China continues militarization of artificial islands in South China Sea as world focuses on Russia

China Militarization
Image: AP Archive; ANC 24/7
  • U.S. Indo-Pacific commander Adm. John C. Aquilino has raised concerns about China’s aggressive military build-up in the disputed South China Sea following his team’s recent patrol in the region.
  • The Chinese government has reportedly armed at least three of several artificial islands it has built in the region with fighter jets and high-tech jamming devices, as well as anti-ship and anti-aircraft missile systems.
  • Concerns about China’s aggressive military actions towards its neighbors have escalated since Russia began its invasion of Ukraine on Feb. 24.
  • Earlier this month, Philippine officials protested the entry of a Chinese vessel within the Philippine archipelago’s undisputed territory under the U.N. Convention on the Law of the Sea (UNCLOS).
  • Beijing’s deployment of warplanes into Taiwan’s air defense zone has also stoked fears of an attempt at a military takeover in the nation.

As global attention is focused on Russia’s invasion of Ukraine, a top United States military official is raising the alarm over China’s aggressive military build-up in the disputed South China Sea.

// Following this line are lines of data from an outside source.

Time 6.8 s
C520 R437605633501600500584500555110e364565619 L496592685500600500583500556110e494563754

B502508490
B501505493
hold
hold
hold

On Sunday, U.S. Indo-Pacific commander Adm. John C. Aquilino said that the Chinese government has armed at least three of several artificial islands it has built in the region with fighter jets and high-tech jamming devices, as well as anti-ship and anti-aircraft missile systems. 

“I think over the past 20 years we’ve witnessed the largest military buildup since World War II by the PRC,” Aquilino told the Associated Press. “They have advanced all their capabilities and that buildup of weaponization is destabilizing to the region.”

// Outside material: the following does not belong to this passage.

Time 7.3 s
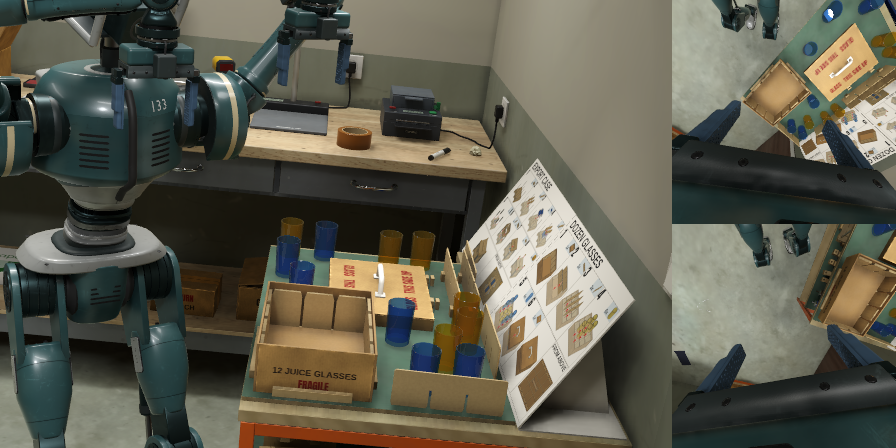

According to Aquilino, the militarization of the islands in the highly contested waters contradicts previous assertions by Chinese President Xi Jinping that they will not be turned into military bases. The Philippines, Vietnam, Malaysia, Taiwan and Brunei have all made claims to various parts of the region.

China started building island bases on coral atolls covering expanded areas in the South China Sea about a decade ago. The U.S., which has no claims in the region, has been sending its warships to patrol the waters in what it has dubbed freedom of operation missions.

On March 20, Aquilino and his crew patrolled the Chinese-occupied outposts in the South China Sea’s Spratly archipelago via the U.S. Navy reconnaissance aircraft P-8A Poseidon.

Despite warnings from Chinese callers, the plane was able to fly as low as 15,000 feet near the artificial islands. The team found that military facilities were present on Mischief Reef, Subi Reef and Fiery Cross.

“The function of those islands is to expand the offensive capability of the PRC beyond their continental shores,” he said. “They can fly fighters, bombers plus all those offensive capabilities of missile systems.”

Beijing has said that it is only maintaining a defensive stance in the region to protect areas it claims are its own. 

Earlier this month, diplomatic sources from the Philippines revealed that China has been ignoring protests of the Philippine government against constant intrusions, including the reported recent entries of Chinese vessels within the Philippines’ Exclusive Economic Zone (EEZ) in the South China Sea. 

The Philippines’ Department of Foreign Affairs (DFA) stated that a Chinese Navy ship lingered from Jan. 29 to Feb. 1 in the Sulu Sea, an area within the Philippine archipelago’s undisputed territory under the U.N. Convention on the Law of the Sea (UNCLOS). Despite demands from a Philippine vessel that they leave, the Chinese vessel proceeded, reaching the waters of Palawan’s Cuyo Group of Islands and Apo Island in Mindoro.

Foreign Affairs Undersecretary Ma. Theresa P. Lazaro issued a demand for Chinese Ambassador Huang Xilian to follow international law and stop Beijing’s vessels from entering Philippine waters uninvited. 

The Philippine agency maintained that the Chinese ship’s entry into the local waters “did not constitute innocent passage and violated Philippine sovereignty.” 

While the Chinese ships involved in such intrusions were often identified as fishing vessels, they reportedly did not conduct actual fishing activities. Last year, the Philippines also protested the accumulation of over 200 such vessels in the Philippine EEZ. 

Concerns about China’s aggressive military actions towards its neighbors have escalated since Russia began its invasion of Ukraine on Feb. 24. Beijing’s deployment of warplanes on Taiwan’s Air Defense Zone has stoked fears that the Russian ally could make a similar attempt at a military takeover.

Weeks ago, Taiwanese President Tsai Ing-wen called upon citizens to unite and ordered all government units to “strengthen the prevention of cognitive warfare” against “foreign forces intending to manipulate the situation in Ukraine and affect the morale of Taiwanese society.”